PWJ
Peace Winds Japan


緊急支援事業計画書


緊急支援事業計画書

申請年月日 2005年12月16日 申請番号 2005−
プロジェクト名 パキスタン・ムザファラバード市におけるキャンプジャパン自治補完業務
実施事業名  
実施団体名 特定非営利活動法人ピース ウィンズ・ジャパン
事業対象地状況 【個別事業地毎被災者総数】
2005年10月8日朝、襲った巨大地震により、震源に近いムザファラバード地区では死傷者約6万人、全半壊を合わせると14万軒近い家屋が損傷を受ける甚大な被害を与える災害となった。今後、本格的な冬の到来とともに、山間部に残った被災者に支援の遅れから餓死や凍死など、更なる被害が出る恐れが出ている。さらに、自然発生キャンプ(Spontaneous Camp)においては混雑と生活環境の悪化から感染症やその他の疾病が大量に発生する懸念がある。
国連Humanitarian Information Centre Pakistan(HICP)、実現可能性調査団中間報告書、現地政府、国連機関、NGOなど関係者からの聞き取りから
【被災者居住のための公共施設(インフラ)整備状況】
Azad Jam Kasimir(AJK)州政府の州都ムザファラバード市内の州政府庁舎は地震により壊滅的被害を受け行政機能がマヒしている。市内は比較的被災の少ない地域もあるものの、郊外の北部ニーラム川沿いの渓谷地帯は壊滅的な被害を受け、道路のアクセスも寸断され、援助も届いていない地域がまだある。特に被害の大きい山間部では農業用水路やかんがい施設、橋、道路などが破壊され、長期の経済活動と復興への悪影響が心配される。
同上

【国際機関・援助団体対応状況】
ムザファラバードにおいて国連は人道援助調整事務所(OCHA)により緊急援助全般の調整と情報提供を行っている。UNHCRは住居、UNICEFは教育と水・衛生、WHOが医療、WFPが食糧、UNJLCによって輸送がそれぞれ担当されている。

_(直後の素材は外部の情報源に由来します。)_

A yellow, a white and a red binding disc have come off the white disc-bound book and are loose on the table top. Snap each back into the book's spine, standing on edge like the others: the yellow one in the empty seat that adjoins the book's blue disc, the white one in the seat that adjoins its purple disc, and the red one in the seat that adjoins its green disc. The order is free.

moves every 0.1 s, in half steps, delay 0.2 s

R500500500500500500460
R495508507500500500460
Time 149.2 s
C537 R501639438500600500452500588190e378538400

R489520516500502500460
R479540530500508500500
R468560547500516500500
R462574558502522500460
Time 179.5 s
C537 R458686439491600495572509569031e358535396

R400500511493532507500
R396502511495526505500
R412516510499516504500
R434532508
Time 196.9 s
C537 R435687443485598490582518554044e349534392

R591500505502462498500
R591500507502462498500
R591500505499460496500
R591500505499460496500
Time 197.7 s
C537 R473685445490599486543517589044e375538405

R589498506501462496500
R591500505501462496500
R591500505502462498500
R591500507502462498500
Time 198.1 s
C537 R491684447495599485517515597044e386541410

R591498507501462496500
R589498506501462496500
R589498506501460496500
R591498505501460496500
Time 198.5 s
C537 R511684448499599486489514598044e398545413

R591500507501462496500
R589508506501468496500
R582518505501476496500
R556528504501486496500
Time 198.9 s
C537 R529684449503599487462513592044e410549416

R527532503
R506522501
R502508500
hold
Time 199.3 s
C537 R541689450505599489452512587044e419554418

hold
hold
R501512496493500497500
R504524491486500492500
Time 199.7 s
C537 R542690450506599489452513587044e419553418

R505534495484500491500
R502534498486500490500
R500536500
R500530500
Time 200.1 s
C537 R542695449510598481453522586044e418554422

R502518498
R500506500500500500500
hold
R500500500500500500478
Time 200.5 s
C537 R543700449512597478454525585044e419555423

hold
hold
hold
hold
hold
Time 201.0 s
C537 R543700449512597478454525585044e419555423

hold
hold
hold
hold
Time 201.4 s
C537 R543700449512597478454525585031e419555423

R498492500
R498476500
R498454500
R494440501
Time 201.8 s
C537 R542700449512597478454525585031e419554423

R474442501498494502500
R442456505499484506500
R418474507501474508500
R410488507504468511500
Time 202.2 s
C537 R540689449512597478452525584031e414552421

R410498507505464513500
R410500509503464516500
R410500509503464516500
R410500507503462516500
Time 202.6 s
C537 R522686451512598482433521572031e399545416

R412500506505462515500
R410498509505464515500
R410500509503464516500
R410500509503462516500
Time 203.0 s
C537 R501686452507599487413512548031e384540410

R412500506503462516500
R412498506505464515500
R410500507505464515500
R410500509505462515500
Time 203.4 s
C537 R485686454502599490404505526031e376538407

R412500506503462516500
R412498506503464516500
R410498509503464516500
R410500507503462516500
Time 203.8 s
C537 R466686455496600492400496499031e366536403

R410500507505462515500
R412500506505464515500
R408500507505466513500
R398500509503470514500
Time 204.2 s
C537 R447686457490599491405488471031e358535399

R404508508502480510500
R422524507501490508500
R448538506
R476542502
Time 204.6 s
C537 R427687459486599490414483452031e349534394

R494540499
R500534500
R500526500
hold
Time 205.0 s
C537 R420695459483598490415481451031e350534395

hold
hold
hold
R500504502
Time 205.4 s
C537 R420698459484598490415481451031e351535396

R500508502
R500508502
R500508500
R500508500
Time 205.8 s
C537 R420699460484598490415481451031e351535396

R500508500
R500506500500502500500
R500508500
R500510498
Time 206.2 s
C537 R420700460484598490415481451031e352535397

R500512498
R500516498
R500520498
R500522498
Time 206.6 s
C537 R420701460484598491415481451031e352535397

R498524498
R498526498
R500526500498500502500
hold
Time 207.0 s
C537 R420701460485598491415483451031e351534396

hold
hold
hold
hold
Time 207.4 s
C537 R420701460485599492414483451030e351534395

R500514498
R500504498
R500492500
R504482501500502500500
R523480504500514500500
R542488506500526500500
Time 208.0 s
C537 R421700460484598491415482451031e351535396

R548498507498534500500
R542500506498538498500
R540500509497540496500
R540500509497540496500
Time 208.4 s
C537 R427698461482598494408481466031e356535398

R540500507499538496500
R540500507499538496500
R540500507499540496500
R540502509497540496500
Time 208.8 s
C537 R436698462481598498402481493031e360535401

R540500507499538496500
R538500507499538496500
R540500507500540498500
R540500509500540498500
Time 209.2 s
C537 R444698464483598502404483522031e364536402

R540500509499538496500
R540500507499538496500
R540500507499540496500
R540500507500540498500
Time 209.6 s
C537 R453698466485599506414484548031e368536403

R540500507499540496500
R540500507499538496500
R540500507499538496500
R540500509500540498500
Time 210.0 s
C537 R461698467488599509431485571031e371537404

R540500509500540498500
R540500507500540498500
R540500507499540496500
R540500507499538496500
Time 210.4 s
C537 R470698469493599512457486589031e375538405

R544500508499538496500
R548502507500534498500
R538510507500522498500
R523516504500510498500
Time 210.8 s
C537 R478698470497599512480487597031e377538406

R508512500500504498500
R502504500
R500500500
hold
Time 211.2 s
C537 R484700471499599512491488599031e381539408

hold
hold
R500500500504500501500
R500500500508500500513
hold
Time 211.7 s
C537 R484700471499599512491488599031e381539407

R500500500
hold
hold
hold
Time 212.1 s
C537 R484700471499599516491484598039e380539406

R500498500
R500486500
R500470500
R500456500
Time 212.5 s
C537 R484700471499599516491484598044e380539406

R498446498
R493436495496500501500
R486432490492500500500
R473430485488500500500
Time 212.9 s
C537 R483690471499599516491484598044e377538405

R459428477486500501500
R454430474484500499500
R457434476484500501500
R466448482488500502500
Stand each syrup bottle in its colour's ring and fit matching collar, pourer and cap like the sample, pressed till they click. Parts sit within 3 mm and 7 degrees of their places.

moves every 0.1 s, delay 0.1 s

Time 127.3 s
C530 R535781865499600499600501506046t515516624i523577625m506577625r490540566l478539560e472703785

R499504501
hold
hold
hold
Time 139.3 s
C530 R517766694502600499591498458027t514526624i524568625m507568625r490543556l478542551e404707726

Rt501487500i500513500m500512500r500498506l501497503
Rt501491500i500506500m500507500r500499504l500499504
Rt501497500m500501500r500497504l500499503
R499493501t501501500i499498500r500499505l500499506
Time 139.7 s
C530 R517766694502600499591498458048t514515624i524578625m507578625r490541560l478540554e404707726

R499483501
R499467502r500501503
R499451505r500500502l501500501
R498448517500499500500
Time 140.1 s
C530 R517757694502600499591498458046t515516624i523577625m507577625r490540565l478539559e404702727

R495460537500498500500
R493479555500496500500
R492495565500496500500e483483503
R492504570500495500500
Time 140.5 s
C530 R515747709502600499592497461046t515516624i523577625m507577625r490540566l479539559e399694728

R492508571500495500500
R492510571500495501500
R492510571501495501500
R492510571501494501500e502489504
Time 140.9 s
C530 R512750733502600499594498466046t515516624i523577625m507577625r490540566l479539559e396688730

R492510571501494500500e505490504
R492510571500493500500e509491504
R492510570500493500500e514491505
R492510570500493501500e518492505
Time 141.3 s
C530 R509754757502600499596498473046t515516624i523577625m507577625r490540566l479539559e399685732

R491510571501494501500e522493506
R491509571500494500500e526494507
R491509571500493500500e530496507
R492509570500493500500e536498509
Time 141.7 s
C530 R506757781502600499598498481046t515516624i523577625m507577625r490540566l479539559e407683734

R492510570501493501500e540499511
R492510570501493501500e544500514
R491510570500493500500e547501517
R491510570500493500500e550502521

現地AJK州政府は、ムザファラバード市内の自然発生キャンプの被災者を衛生環境面に配慮した計画的に開設されたキャンプに移動させる方針で、新キャンプ開設を全力で進め、各団体にも協力を求めている。
一方、11月末よりAJK州キャンプマネジメント機構(Camp Management Organisation, CMO)が新たに設置され、キャンプにおける被災者支援の全体的調整とキャンプ用地確保などを担当している。なお、これまでの州救済委員会はキャンプ以外の被災者への支援を担当している。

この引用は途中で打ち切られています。